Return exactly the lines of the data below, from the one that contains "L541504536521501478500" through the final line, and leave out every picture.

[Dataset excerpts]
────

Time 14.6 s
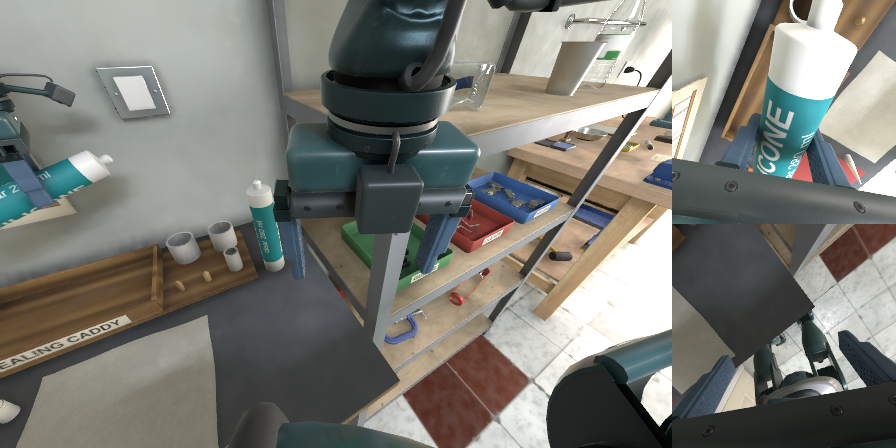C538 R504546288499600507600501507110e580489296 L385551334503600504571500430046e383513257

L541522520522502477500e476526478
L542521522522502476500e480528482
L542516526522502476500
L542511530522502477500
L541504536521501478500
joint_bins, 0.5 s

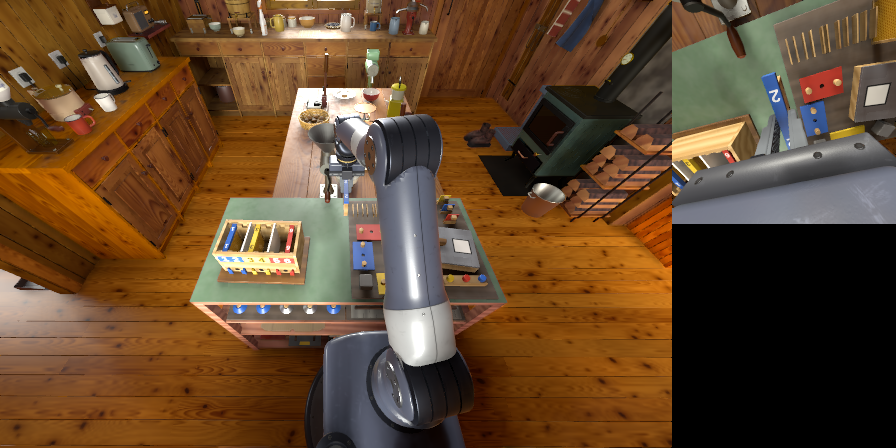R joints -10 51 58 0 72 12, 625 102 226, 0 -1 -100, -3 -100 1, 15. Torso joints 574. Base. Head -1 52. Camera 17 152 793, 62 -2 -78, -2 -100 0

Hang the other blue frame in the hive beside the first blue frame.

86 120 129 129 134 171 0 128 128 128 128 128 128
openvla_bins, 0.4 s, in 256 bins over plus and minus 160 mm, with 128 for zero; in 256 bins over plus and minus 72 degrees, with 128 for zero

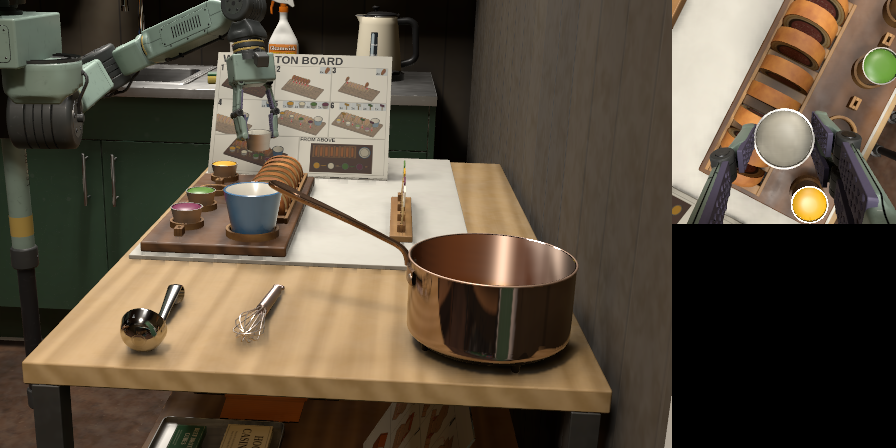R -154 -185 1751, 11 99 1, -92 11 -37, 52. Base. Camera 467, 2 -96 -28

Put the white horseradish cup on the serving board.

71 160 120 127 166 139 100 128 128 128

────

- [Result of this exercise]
L541504536521501478500
joint_bins, 0.5 s

R joints -10 51 58 0 72 12, 625 102 226, 0 -1 -100, -3 -100 1, 15. Torso joints 574. Base. Head -1 52. Camera 17 152 793, 62 -2 -78, -2 -100 0

Hang the other blue frame in the hive beside the first blue frame.

86 120 129 129 134 171 0 128 128 128 128 128 128
openvla_bins, 0.4 s, in 256 bins over plus and minus 160 mm, with 128 for zero; in 256 bins over plus and minus 72 degrees, with 128 for zero

R -154 -185 1751, 11 99 1, -92 11 -37, 52. Base. Camera 467, 2 -96 -28

Put the white horseradish cup on the serving board.

71 160 120 127 166 139 100 128 128 128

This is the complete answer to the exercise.